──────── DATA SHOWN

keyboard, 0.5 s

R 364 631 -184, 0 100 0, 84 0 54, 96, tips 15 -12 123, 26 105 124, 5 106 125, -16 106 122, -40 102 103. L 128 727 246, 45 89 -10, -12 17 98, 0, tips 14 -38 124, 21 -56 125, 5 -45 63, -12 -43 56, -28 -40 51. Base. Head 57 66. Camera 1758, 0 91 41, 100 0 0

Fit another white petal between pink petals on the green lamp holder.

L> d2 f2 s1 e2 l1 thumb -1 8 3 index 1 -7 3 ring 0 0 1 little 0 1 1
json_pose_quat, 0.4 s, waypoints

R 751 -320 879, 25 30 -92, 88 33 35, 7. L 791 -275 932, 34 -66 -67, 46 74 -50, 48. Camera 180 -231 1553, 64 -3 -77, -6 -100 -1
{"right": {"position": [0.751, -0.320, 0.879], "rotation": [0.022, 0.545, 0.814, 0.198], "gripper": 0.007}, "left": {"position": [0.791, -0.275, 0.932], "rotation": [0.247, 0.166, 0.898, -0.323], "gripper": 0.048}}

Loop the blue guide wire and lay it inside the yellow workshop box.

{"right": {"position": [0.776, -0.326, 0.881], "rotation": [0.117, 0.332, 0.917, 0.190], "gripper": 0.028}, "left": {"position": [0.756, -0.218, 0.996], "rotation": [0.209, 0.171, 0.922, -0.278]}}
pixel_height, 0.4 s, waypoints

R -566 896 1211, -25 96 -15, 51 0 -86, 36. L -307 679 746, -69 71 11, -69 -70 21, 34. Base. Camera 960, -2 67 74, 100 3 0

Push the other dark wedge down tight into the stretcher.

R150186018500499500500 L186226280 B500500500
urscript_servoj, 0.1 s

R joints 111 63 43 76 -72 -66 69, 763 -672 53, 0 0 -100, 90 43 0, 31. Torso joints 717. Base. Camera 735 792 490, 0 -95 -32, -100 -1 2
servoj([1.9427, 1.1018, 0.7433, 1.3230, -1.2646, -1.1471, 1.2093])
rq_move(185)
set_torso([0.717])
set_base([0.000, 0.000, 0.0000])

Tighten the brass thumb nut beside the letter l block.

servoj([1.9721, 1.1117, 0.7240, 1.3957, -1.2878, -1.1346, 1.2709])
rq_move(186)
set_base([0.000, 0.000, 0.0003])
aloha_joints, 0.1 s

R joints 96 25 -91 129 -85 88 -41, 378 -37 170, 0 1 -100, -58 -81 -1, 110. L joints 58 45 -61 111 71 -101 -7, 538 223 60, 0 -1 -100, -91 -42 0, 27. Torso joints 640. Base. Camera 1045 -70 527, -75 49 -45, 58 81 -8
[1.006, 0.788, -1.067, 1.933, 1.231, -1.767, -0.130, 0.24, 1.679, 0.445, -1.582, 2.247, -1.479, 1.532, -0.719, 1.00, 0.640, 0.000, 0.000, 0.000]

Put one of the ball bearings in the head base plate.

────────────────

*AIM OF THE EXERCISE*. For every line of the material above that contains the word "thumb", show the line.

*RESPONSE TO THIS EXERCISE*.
L> d2 f2 s1 e2 l1 thumb -1 8 3 index 1 -7 3 ring 0 0 1 little 0 1 1
Tighten the brass thumb nut beside the letter l block.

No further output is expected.